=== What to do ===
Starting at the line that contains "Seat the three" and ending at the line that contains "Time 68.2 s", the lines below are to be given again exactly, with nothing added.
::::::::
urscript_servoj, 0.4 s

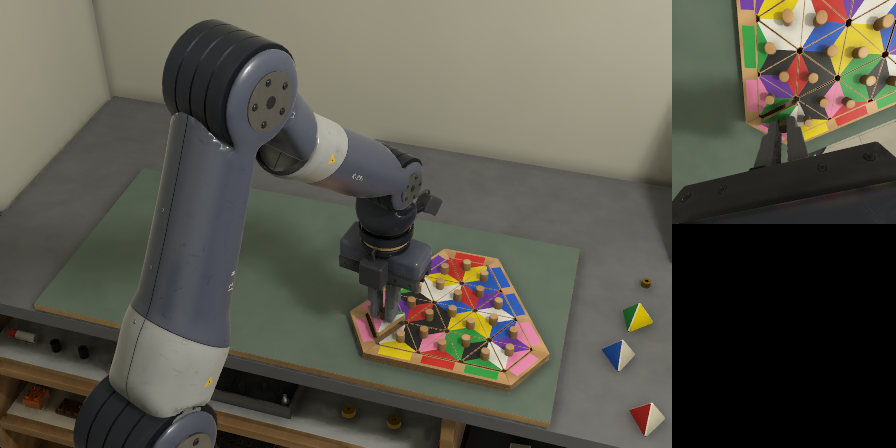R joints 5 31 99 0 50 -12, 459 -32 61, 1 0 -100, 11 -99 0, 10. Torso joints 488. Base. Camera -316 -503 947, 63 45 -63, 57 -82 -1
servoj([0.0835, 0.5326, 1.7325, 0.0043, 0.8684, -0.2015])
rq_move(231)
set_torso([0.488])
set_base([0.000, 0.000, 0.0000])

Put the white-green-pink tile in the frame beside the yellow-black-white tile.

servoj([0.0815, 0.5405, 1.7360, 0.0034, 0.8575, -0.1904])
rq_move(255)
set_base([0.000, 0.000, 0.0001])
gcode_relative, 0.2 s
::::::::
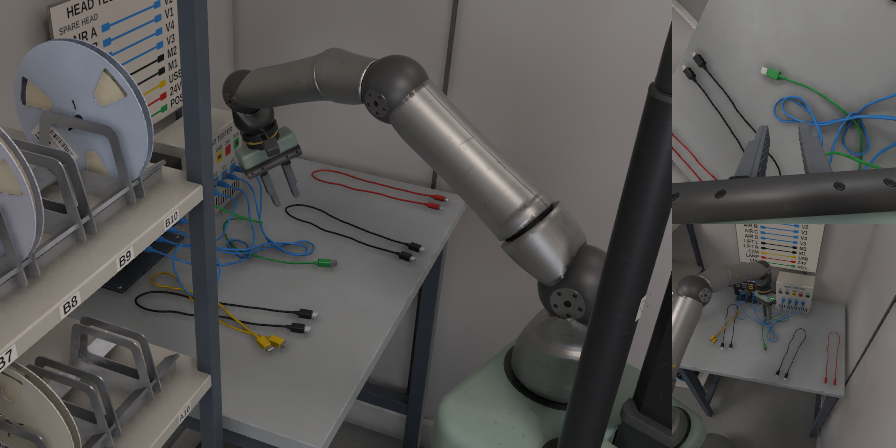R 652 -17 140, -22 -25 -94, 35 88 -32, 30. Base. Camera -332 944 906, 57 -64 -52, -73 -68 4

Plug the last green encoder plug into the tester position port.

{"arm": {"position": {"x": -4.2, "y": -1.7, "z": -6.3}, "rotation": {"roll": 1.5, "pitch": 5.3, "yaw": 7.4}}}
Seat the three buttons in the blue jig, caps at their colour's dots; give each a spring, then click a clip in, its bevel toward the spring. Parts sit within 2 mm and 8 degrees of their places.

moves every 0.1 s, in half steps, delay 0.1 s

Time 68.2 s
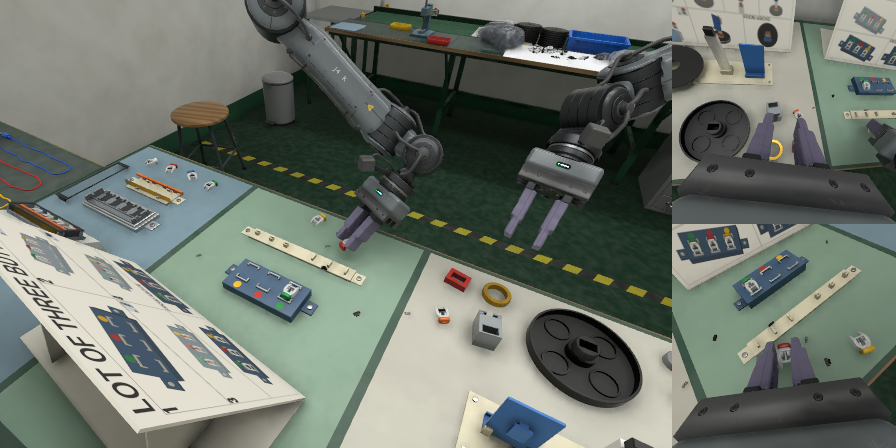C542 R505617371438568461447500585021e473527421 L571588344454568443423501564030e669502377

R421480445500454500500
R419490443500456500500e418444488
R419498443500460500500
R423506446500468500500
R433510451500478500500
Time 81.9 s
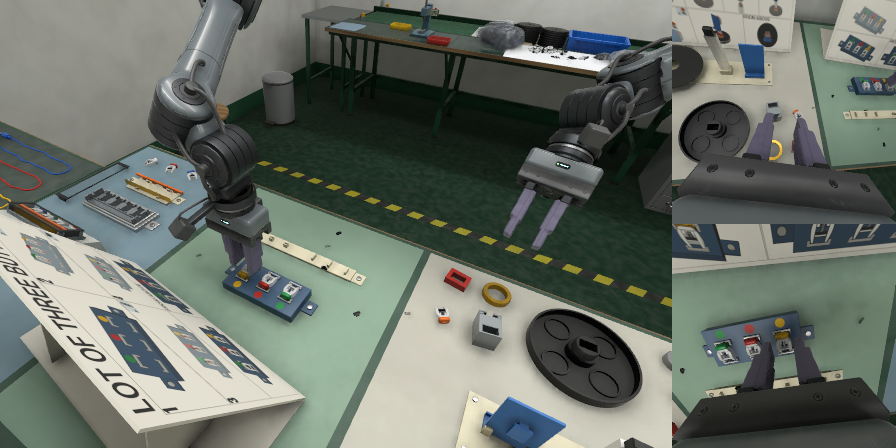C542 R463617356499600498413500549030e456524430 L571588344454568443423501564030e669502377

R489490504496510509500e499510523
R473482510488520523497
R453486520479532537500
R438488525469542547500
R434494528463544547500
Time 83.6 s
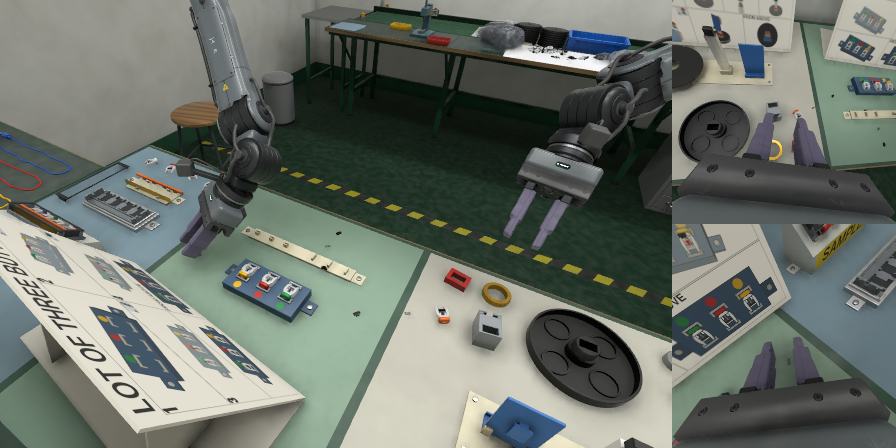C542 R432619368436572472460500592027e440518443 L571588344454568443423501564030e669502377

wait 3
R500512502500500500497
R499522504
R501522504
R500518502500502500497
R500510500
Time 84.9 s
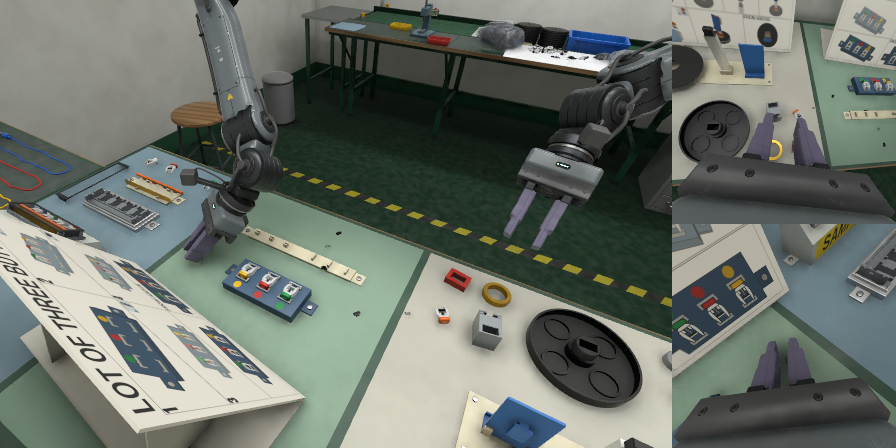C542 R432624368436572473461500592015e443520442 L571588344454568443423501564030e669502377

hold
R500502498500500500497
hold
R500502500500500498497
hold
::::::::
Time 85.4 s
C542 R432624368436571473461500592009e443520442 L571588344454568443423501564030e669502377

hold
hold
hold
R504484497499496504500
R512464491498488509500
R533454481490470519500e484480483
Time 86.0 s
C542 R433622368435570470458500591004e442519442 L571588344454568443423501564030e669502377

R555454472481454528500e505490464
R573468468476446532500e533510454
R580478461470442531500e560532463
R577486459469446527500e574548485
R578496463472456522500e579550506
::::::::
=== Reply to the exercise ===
Seat the three buttons in the blue jig, caps at their colour's dots; give each a spring, then click a clip in, its bevel toward the spring. Parts sit within 2 mm and 8 degrees of their places.

moves every 0.1 s, in half steps, delay 0.1 s

Time 68.2 s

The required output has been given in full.